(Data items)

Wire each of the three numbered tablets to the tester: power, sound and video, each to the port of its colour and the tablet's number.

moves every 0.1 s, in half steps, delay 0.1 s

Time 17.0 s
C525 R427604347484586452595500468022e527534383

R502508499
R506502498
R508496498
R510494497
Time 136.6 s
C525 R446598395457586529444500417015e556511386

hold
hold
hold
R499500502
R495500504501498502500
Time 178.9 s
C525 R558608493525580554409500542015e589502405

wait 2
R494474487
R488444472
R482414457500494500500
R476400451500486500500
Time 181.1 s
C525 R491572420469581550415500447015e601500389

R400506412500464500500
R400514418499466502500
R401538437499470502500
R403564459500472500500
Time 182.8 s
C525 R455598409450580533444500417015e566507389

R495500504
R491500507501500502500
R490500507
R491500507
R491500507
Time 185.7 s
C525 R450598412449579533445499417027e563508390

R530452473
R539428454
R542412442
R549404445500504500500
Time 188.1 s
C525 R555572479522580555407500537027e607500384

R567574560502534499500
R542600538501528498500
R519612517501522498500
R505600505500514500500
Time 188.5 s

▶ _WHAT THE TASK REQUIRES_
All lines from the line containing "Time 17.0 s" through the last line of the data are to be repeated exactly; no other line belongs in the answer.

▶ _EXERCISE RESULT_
Time 17.0 s
C525 R427604347484586452595500468022e527534383

R502508499
R506502498
R508496498
R510494497
Time 136.6 s
C525 R446598395457586529444500417015e556511386

hold
hold
hold
R499500502
R495500504501498502500
Time 178.9 s
C525 R558608493525580554409500542015e589502405

wait 2
R494474487
R488444472
R482414457500494500500
R476400451500486500500
Time 181.1 s
C525 R491572420469581550415500447015e601500389

R400506412500464500500
R400514418499466502500
R401538437499470502500
R403564459500472500500
Time 182.8 s
C525 R455598409450580533444500417015e566507389

R495500504
R491500507501500502500
R490500507
R491500507
R491500507
Time 185.7 s
C525 R450598412449579533445499417027e563508390

R530452473
R539428454
R542412442
R549404445500504500500
Time 188.1 s
C525 R555572479522580555407500537027e607500384

R567574560502534499500
R542600538501528498500
R519612517501522498500
R505600505500514500500
Time 188.5 s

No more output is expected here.